On June 17 2026 05:41 LightSpectra wrote: Democrats voted to confirm innumerable qualified candidates Trump nominated. New 2028 campaign ad just dropped.
On June 17 2026 05:41 LightSpectra wrote: They wouldn't vote for grossly unqualified idiots, which you can thank them for because there'd be even more casualties if they had done so.
If the president is in charge of things like personally evacuating people from Afghanistan (was Biden literally driving the trucks?), maybe voting for an octogenarian that can't stay awake like Trump in 2024 was a really bad idea? Just a thought. Milley (chairman of the joint chiefs), McKenzie (CENTCOM), and Miller (commander of US/NATO in Afghanistan) are ALL on record that they advised against troop drawdown to 0 and recommended maintaining what's variously described as a residual force, a footprint, a support force, an ability to surge.

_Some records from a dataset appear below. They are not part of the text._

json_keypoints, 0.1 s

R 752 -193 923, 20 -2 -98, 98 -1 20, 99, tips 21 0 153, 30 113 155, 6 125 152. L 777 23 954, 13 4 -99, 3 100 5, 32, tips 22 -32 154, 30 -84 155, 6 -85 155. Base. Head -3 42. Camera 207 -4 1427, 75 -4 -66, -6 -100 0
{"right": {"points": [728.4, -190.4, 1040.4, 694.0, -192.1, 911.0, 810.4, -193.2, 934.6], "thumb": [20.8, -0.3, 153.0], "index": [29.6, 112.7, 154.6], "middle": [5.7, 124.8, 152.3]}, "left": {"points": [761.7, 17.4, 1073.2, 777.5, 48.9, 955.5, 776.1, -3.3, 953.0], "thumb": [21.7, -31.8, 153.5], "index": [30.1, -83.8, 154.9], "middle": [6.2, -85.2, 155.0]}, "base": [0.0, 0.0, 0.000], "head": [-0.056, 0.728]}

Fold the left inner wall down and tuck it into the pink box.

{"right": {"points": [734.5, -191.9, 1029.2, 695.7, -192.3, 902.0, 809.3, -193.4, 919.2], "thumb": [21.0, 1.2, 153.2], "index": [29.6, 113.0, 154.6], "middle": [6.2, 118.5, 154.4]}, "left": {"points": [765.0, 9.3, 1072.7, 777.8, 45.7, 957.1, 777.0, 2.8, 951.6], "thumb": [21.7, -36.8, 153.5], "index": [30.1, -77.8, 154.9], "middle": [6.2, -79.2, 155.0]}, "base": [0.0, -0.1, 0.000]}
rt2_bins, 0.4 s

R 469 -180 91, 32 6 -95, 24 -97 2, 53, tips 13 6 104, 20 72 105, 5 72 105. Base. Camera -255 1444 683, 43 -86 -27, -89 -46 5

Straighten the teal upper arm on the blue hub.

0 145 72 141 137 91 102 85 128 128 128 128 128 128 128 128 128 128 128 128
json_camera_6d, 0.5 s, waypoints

You could know this if you watched Austin and Milley at Congressional hearings years ago when this was news.
Blinken wanted to keep the State Department in Kabul even after the military left. That's also what required the NEO operation when the military then had to go BACK in to get them. Biden probably had no idea what the fuck was going on and just knew one day he ordered "military out" and took his nap knowing he did Good Thing.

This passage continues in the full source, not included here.